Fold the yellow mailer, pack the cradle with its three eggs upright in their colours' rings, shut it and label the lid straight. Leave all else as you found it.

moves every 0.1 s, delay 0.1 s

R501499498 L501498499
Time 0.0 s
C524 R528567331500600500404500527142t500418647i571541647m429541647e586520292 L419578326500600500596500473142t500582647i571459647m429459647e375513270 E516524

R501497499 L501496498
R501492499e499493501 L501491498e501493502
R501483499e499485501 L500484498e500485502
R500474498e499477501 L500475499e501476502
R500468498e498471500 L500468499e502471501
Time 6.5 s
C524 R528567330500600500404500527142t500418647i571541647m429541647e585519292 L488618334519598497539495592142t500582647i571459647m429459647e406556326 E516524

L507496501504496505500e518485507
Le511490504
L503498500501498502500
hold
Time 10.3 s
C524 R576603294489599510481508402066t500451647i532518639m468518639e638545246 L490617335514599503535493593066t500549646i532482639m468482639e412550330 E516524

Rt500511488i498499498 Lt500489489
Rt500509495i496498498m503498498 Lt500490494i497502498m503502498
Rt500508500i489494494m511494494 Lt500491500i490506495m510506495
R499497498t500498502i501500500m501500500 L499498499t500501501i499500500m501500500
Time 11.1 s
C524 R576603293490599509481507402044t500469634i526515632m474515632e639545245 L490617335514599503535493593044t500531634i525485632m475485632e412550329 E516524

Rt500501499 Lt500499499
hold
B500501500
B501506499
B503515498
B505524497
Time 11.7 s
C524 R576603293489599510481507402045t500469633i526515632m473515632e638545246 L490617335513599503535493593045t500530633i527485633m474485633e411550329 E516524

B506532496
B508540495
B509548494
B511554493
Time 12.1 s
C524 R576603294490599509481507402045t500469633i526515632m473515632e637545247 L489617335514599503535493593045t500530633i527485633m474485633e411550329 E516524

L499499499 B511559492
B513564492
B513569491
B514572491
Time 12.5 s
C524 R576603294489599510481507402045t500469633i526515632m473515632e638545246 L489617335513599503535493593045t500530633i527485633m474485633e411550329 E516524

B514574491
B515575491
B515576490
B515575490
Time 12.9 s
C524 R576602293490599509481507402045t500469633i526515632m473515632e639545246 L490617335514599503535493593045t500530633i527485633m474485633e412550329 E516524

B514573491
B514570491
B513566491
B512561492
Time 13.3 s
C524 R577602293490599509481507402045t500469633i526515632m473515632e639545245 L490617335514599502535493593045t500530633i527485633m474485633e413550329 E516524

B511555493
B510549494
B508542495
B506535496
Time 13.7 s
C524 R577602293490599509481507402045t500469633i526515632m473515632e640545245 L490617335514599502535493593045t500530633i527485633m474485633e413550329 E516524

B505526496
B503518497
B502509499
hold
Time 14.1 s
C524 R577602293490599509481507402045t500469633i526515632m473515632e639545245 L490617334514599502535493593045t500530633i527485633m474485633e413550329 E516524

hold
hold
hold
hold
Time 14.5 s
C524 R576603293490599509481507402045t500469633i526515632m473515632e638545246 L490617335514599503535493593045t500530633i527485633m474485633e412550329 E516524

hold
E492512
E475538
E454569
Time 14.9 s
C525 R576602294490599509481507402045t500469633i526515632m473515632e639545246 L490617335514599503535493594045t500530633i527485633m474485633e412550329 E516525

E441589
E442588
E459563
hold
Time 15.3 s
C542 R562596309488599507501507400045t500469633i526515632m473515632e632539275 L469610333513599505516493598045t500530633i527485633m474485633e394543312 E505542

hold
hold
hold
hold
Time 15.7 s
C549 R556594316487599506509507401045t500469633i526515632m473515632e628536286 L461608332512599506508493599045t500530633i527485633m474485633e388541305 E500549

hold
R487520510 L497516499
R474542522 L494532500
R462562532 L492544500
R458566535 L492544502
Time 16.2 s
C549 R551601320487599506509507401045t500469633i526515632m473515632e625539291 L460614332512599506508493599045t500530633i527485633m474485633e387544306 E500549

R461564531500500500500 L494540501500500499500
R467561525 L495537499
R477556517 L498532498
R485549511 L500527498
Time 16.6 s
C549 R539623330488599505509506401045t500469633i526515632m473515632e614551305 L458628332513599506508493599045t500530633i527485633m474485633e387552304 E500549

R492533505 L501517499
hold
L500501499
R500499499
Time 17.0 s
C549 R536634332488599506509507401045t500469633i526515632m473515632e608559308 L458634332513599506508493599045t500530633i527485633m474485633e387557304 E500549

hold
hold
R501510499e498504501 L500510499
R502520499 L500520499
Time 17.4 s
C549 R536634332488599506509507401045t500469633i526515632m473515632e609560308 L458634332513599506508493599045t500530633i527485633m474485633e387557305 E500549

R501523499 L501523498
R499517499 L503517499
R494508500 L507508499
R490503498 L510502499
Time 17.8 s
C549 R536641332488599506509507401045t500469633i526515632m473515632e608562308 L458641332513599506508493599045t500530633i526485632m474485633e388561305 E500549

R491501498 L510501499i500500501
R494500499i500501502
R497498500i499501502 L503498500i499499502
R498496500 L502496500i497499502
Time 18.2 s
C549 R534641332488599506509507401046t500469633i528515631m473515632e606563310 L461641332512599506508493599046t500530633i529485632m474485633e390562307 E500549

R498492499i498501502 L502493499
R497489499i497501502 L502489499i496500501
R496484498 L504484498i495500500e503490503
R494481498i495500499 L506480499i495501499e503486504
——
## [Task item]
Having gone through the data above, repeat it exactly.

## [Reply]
Fold the yellow mailer, pack the cradle with its three eggs upright in their colours' rings, shut it and label the lid straight. Leave all else as you found it.

moves every 0.1 s, delay 0.1 s

R501499498 L501498499
Time 0.0 s
C524 R528567331500600500404500527142t500418647i571541647m429541647e586520292 L419578326500600500596500473142t500582647i571459647m429459647e375513270 E516524

R501497499 L501496498
R501492499e499493501 L501491498e501493502
R501483499e499485501 L500484498e500485502
R500474498e499477501 L500475499e501476502
R500468498e498471500 L500468499e502471501
Time 6.5 s
C524 R528567330500600500404500527142t500418647i571541647m429541647e585519292 L488618334519598497539495592142t500582647i571459647m429459647e406556326 E516524

L507496501504496505500e518485507
Le511490504
L503498500501498502500
hold
Time 10.3 s
C524 R576603294489599510481508402066t500451647i532518639m468518639e638545246 L490617335514599503535493593066t500549646i532482639m468482639e412550330 E516524

Rt500511488i498499498 Lt500489489
Rt500509495i496498498m503498498 Lt500490494i497502498m503502498
Rt500508500i489494494m511494494 Lt500491500i490506495m510506495
R499497498t500498502i501500500m501500500 L499498499t500501501i499500500m501500500
Time 11.1 s
C524 R576603293490599509481507402044t500469634i526515632m474515632e639545245 L490617335514599503535493593044t500531634i525485632m475485632e412550329 E516524

Rt500501499 Lt500499499
hold
B500501500
B501506499
B503515498
B505524497
Time 11.7 s
C524 R576603293489599510481507402045t500469633i526515632m473515632e638545246 L490617335513599503535493593045t500530633i527485633m474485633e411550329 E516524

B506532496
B508540495
B509548494
B511554493
Time 12.1 s
C524 R576603294490599509481507402045t500469633i526515632m473515632e637545247 L489617335514599503535493593045t500530633i527485633m474485633e411550329 E516524

L499499499 B511559492
B513564492
B513569491
B514572491
Time 12.5 s
C524 R576603294489599510481507402045t500469633i526515632m473515632e638545246 L489617335513599503535493593045t500530633i527485633m474485633e411550329 E516524

B514574491
B515575491
B515576490
B515575490
Time 12.9 s
C524 R576602293490599509481507402045t500469633i526515632m473515632e639545246 L490617335514599503535493593045t500530633i527485633m474485633e412550329 E516524

B514573491
B514570491
B513566491
B512561492
Time 13.3 s
C524 R577602293490599509481507402045t500469633i526515632m473515632e639545245 L490617335514599502535493593045t500530633i527485633m474485633e413550329 E516524

B511555493
B510549494
B508542495
B506535496
Time 13.7 s
C524 R577602293490599509481507402045t500469633i526515632m473515632e640545245 L490617335514599502535493593045t500530633i527485633m474485633e413550329 E516524

B505526496
B503518497
B502509499
hold
Time 14.1 s
C524 R577602293490599509481507402045t500469633i526515632m473515632e639545245 L490617334514599502535493593045t500530633i527485633m474485633e413550329 E516524

hold
hold
hold
hold
Time 14.5 s
C524 R576603293490599509481507402045t500469633i526515632m473515632e638545246 L490617335514599503535493593045t500530633i527485633m474485633e412550329 E516524

hold
E492512
E475538
E454569
Time 14.9 s
C525 R576602294490599509481507402045t500469633i526515632m473515632e639545246 L490617335514599503535493594045t500530633i527485633m474485633e412550329 E516525

E441589
E442588
E459563
hold
Time 15.3 s
C542 R562596309488599507501507400045t500469633i526515632m473515632e632539275 L469610333513599505516493598045t500530633i527485633m474485633e394543312 E505542

hold
hold
hold
hold
Time 15.7 s
C549 R556594316487599506509507401045t500469633i526515632m473515632e628536286 L461608332512599506508493599045t500530633i527485633m474485633e388541305 E500549

hold
R487520510 L497516499
R474542522 L494532500
R462562532 L492544500
R458566535 L492544502
Time 16.2 s
C549 R551601320487599506509507401045t500469633i526515632m473515632e625539291 L460614332512599506508493599045t500530633i527485633m474485633e387544306 E500549

R461564531500500500500 L494540501500500499500
R467561525 L495537499
R477556517 L498532498
R485549511 L500527498
Time 16.6 s
C549 R539623330488599505509506401045t500469633i526515632m473515632e614551305 L458628332513599506508493599045t500530633i527485633m474485633e387552304 E500549

R492533505 L501517499
hold
L500501499
R500499499
Time 17.0 s
C549 R536634332488599506509507401045t500469633i526515632m473515632e608559308 L458634332513599506508493599045t500530633i527485633m474485633e387557304 E500549

hold
hold
R501510499e498504501 L500510499
R502520499 L500520499
Time 17.4 s
C549 R536634332488599506509507401045t500469633i526515632m473515632e609560308 L458634332513599506508493599045t500530633i527485633m474485633e387557305 E500549

R501523499 L501523498
R499517499 L503517499
R494508500 L507508499
R490503498 L510502499
Time 17.8 s
C549 R536641332488599506509507401045t500469633i526515632m473515632e608562308 L458641332513599506508493599045t500530633i526485632m474485633e388561305 E500549

R491501498 L510501499i500500501
R494500499i500501502
R497498500i499501502 L503498500i499499502
R498496500 L502496500i497499502
Time 18.2 s
C549 R534641332488599506509507401046t500469633i528515631m473515632e606563310 L461641332512599506508493599046t500530633i529485632m474485633e390562307 E500549

R498492499i498501502 L502493499
R497489499i497501502 L502489499i496500501
R496484498 L504484498i495500500e503490503
R494481498i495500499 L506480499i495501499e503486504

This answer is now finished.